Incentives to get a job done on time usually rely more on punishment than reward, but a little hard-nosed calculation might persuade clients that profit is the better motivator.

Despite the Egan recommendations and a clear lead from the government’s procurement system, too few clients consider the potential benefits of the carrot of positive incentivisation as well as the stick of delay damages. To achieve Egan’s 20% increase in the number of projects completed on time, clients will have to expand their methods of enticing contractors.

This is particularly true now that the Construction Act has removed the client’s biggest stick – withholding all payment until practical completion. For contract periods of more than 45 days, contractors have a right to interim payments. However, there is nothing to stop clients in a strong position requiring contractors to agree to an initial payment of £1 and the balance on completion. More realistically, clients often link interim payments to milestone or staged completion dates, possibly combined with a right to claim damages if the contractor fails to meet a milestone.

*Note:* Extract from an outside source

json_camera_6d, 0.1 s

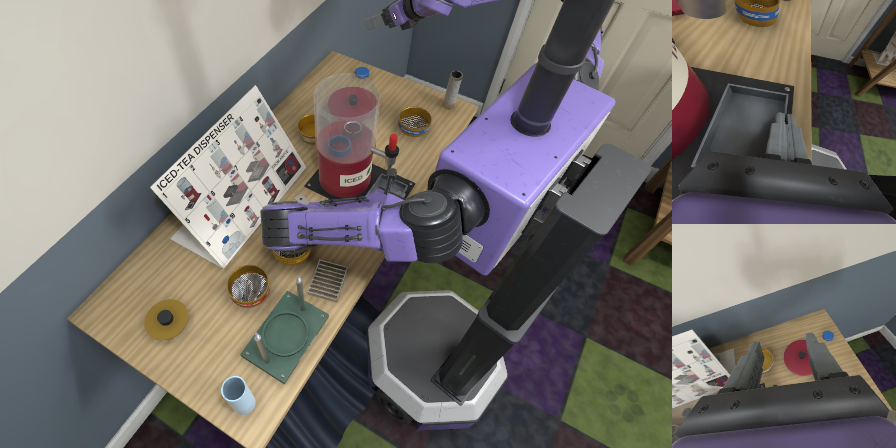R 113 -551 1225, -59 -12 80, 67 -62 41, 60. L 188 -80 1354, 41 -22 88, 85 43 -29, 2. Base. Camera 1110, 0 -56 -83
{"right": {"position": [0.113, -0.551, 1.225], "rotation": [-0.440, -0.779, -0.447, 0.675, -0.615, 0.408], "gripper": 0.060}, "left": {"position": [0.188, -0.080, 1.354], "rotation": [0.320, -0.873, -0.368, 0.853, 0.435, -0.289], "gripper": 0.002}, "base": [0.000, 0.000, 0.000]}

Beyond this, clients still have the strong incentive of penalising contractors’ delay with general or (more commonly) liquidated damages. However, liquidated damages do not make a good stick for three reasons. First, because clients cannot arbitrarily set them at a financial level that forces the contractor to complete on time, but must pre-estimate their loss for the delay. This may be financially significant for commercial buildings with a high projected rental income, but a local authority client will have only nominal loss if a public library is delayed.

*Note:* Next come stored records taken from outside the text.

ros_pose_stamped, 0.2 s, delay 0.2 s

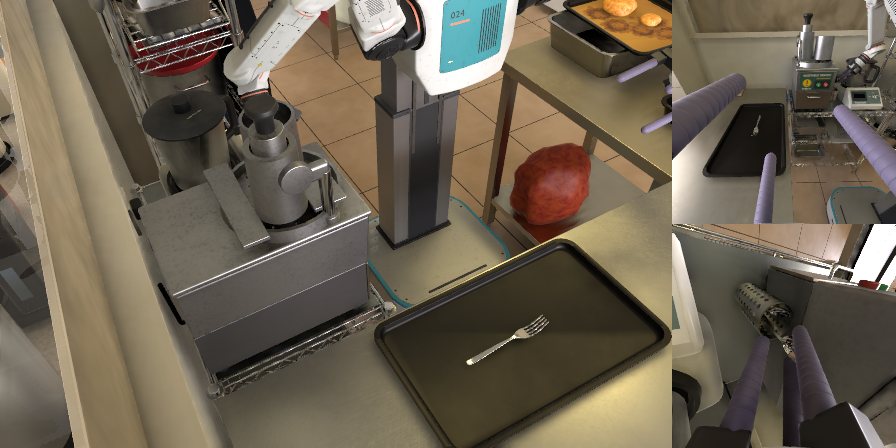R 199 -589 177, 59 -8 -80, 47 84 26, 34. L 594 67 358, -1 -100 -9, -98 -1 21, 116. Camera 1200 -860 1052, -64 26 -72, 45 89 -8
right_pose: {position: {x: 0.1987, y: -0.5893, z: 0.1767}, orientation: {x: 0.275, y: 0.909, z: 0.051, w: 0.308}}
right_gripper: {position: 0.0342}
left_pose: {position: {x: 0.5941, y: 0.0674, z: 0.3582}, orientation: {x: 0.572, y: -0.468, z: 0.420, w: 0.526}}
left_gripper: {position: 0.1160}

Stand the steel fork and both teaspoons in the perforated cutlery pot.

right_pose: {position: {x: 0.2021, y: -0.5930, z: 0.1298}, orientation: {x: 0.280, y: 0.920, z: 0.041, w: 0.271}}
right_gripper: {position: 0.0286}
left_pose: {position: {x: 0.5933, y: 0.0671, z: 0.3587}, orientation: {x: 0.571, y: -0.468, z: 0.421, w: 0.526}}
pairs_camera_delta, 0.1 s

Contractors may choose to incur the liquidated liability where this is likely to be less than the additional expenditure required to meet the completion date

The second reason is that contractors may choose to incur the liquidated liability where this is less than the additional expenditure to meet the completion date. Finally, where pre-estimated losses produce large liquidated damages compared with contractors’ slim profit margins, contractors will spend considerable energy in claiming extensions of time to avoid cutting into these profits. Encouraging contractors to redirect these efforts into making up lost time or finishing early, albeit at the price of a financial incentive, has to benefit both parties.

The government is taking the lead in this as clients such as the Ministry of Defence and the Highways Agency introduce contracts that balance liquidated damages with positive incentives to complete on time and to budget. Some modern standard forms also include bonuses for early completion, which do not depend on the client and the contractor agreeing to accelerate. Both acceleration and bonuses often take the form of a liquidated savings share, which splits early completion savings between the client and the contractor with none of the legal limitations of liquidated damages clauses. If large liquidated damages represent a genuine pre-estimate of the client’s loss on, say, lease revenues, it may be financially worthwhile offering the same sums as liquidated bonuses for early completion.

The final incentive is the most radical – rewarding contractors for mitigating events that are at the client’s risk. For example, clients may find it worthwhile to offer contractors additional payment to complete on time following an event that would otherwise entitle the contractor to an extension. Significantly, the NEC, used in several “best practice” projects, allows contractors an extension on their accelerated completion date following a compensation event, even if the contractual completion date will be unaffected. If clients combine this with the optional bonus for early completion, contractors have a real incentive for mitigating compensation events.